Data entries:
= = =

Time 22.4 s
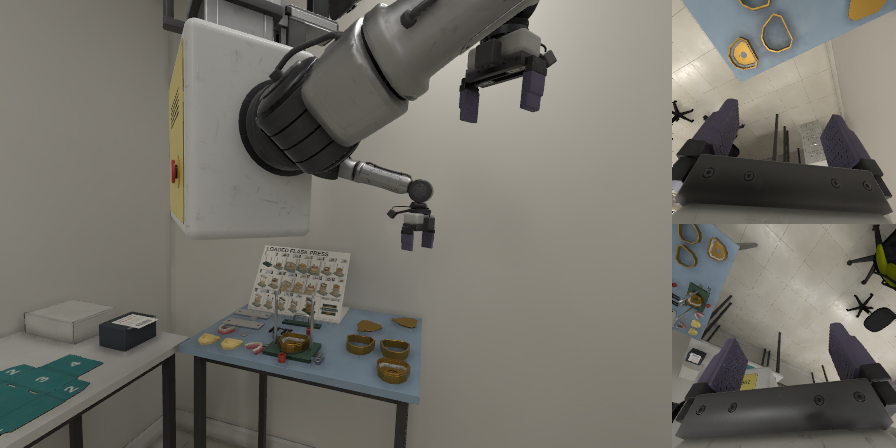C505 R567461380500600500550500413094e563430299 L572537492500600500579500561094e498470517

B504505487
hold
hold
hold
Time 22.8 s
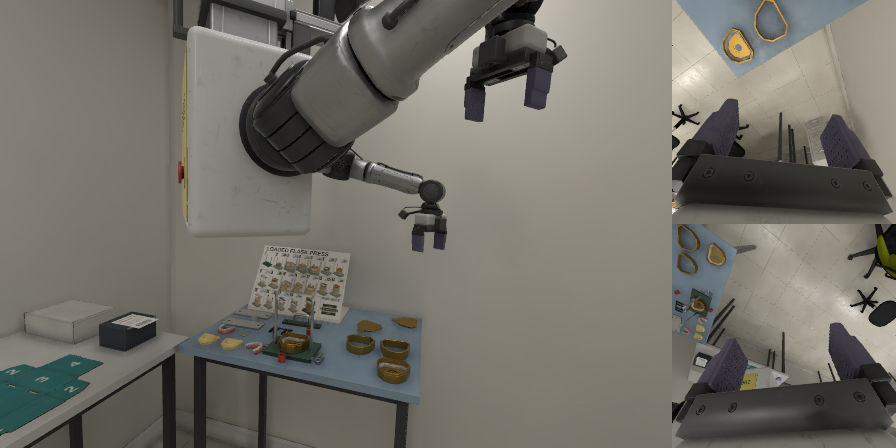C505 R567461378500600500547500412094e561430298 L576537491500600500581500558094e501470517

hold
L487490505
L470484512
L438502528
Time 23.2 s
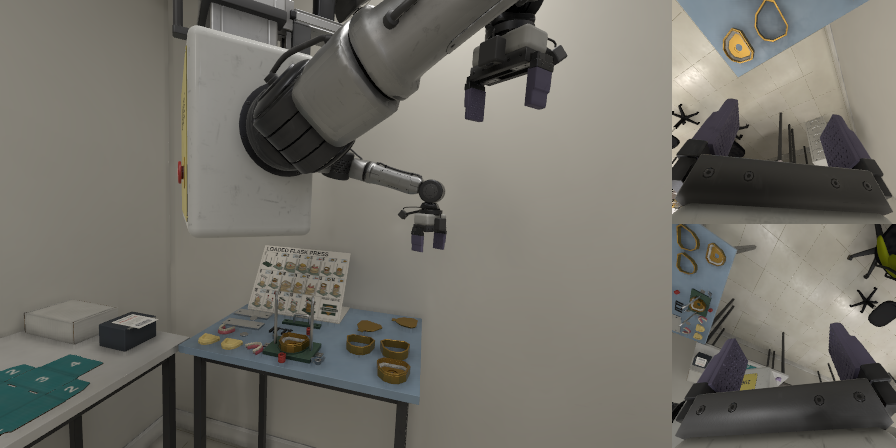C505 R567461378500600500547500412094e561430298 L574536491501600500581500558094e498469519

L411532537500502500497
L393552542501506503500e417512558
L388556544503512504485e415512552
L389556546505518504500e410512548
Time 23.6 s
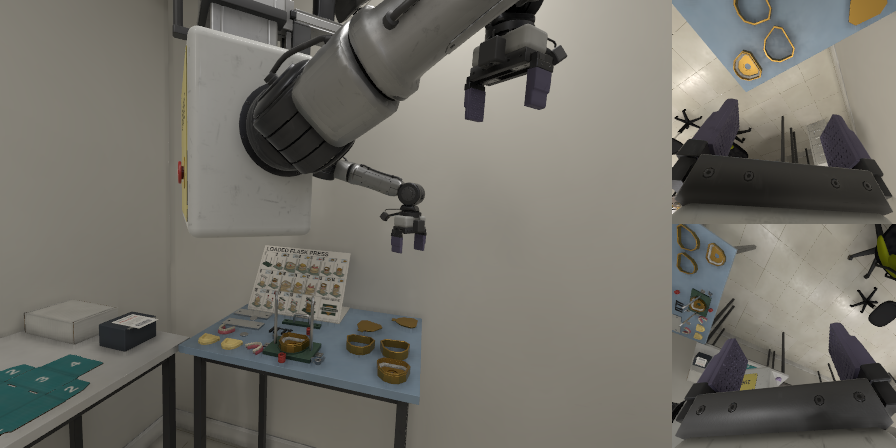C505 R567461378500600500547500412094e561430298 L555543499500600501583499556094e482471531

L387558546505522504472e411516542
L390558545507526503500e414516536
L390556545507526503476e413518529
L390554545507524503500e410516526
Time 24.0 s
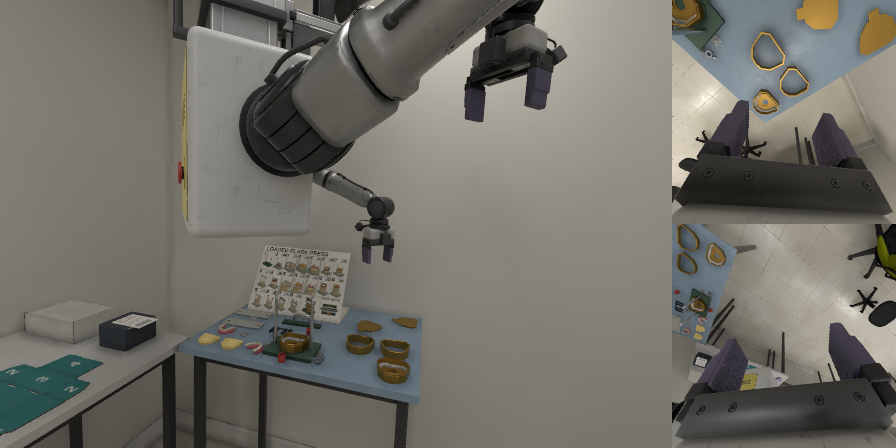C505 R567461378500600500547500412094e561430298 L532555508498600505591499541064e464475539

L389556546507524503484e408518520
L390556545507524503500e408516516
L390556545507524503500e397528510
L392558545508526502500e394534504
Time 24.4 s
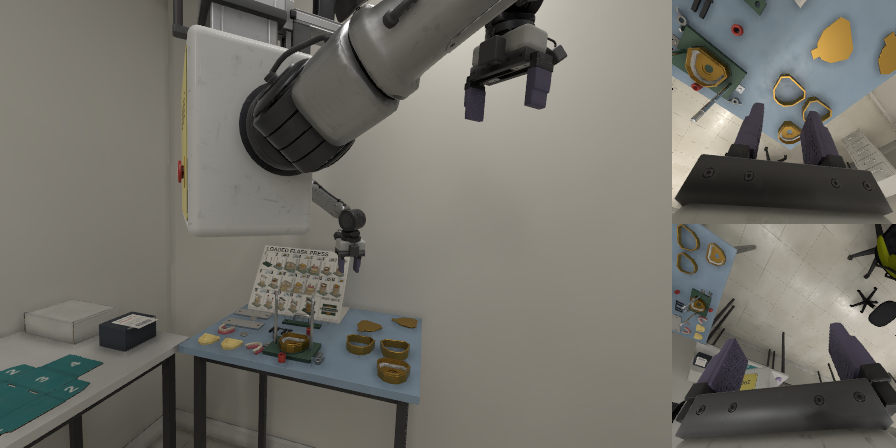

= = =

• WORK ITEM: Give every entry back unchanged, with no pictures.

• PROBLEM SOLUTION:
Time 22.4 s
C505 R567461380500600500550500413094e563430299 L572537492500600500579500561094e498470517

B504505487
hold
hold
hold
Time 22.8 s
C505 R567461378500600500547500412094e561430298 L576537491500600500581500558094e501470517

hold
L487490505
L470484512
L438502528
Time 23.2 s
C505 R567461378500600500547500412094e561430298 L574536491501600500581500558094e498469519

L411532537500502500497
L393552542501506503500e417512558
L388556544503512504485e415512552
L389556546505518504500e410512548
Time 23.6 s
C505 R567461378500600500547500412094e561430298 L555543499500600501583499556094e482471531

L387558546505522504472e411516542
L390558545507526503500e414516536
L390556545507526503476e413518529
L390554545507524503500e410516526
Time 24.0 s
C505 R567461378500600500547500412094e561430298 L532555508498600505591499541064e464475539

L389556546507524503484e408518520
L390556545507524503500e408516516
L390556545507524503500e397528510
L392558545508526502500e394534504
Time 24.4 s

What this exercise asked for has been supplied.